Tim Stoll war nicht in Elternzeit. Als seine Tochter geboren wurde, arbeitete er als Manager in einem DAX-Konzern. "Unsere finanzielle Situation damals erforderte Stabilität, insbesondere weil wir beschlossen hatten, unseren Wohnraum zu vergrößern, um unserer wachsenden Familie mehr Platz zu bieten. Die Kosten, die mit diesen Entscheidungen verbunden waren, machten es notwendig, dass ich weiterhin finanziell für die Familie sorgte", erzählt er. Aber auch ohne Elternzeit war es dem Manager immer wichtig, so viel Zeit wie möglich mit seiner Tochter zu verbringen und eine aktive Rolle in ihrem Leben zu spielen. Heutzutage unterstützt Tim Stoll als Papa-Coach frisch gebackene Väter, die sich in einer Führungsposition befinden, Familie und Beruf besser aufeinander abzustimmen. Im Interview mit Men's Health Dad erzählt er, wie das gelingen kann - inklusive Elternzeit.

Wie reagieren Unternehmen heutzutage, wenn ein Manager in Elternzeit gehen möchte?

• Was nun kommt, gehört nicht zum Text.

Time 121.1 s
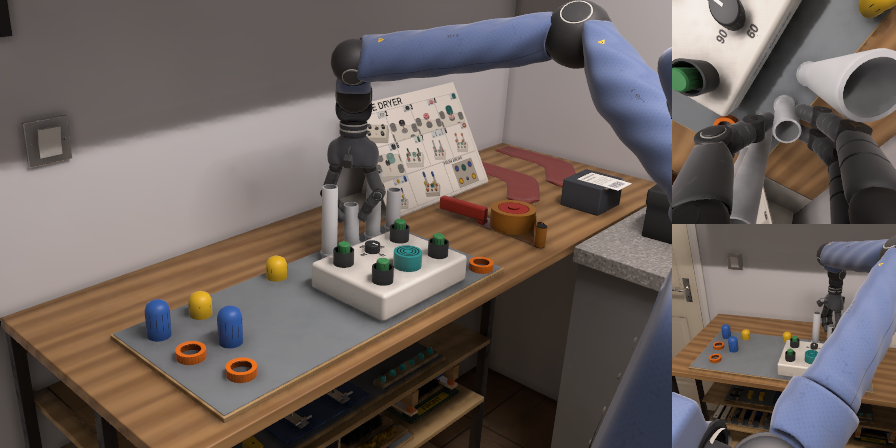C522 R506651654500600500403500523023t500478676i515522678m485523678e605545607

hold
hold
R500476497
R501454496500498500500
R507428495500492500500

"Ich finde es großartig, wenn Papas den Mut aufbringen, in Elternzeit zu gehen. Sie bringen viel Lebensenergie ins Unternehmen und sollen dadurch gleichermaßen die Freiheit bekommen, sich eine berufliche Pause für ihre Familie zu nehmen. Immer mehr Unternehmen unterstützen flexible Arbeitsmodelle wie Jobsharing und die 4-Tage-Woche, um die Work-Life-Balance zu fördern. Diese modernen Ansätze zeigen, dass Unternehmen die Bedeutung von Elternzeit erkennen und ihre Mitarbeiter in ihrem Wunsch nach familiärer Auszeit unterstützen."

Ist es aus Unternehmersicht wirklich so schlimm, wenn eine Führungskraft für ein paar Monate ausfällt? In der Regel sind es ja lediglich zwei Monate?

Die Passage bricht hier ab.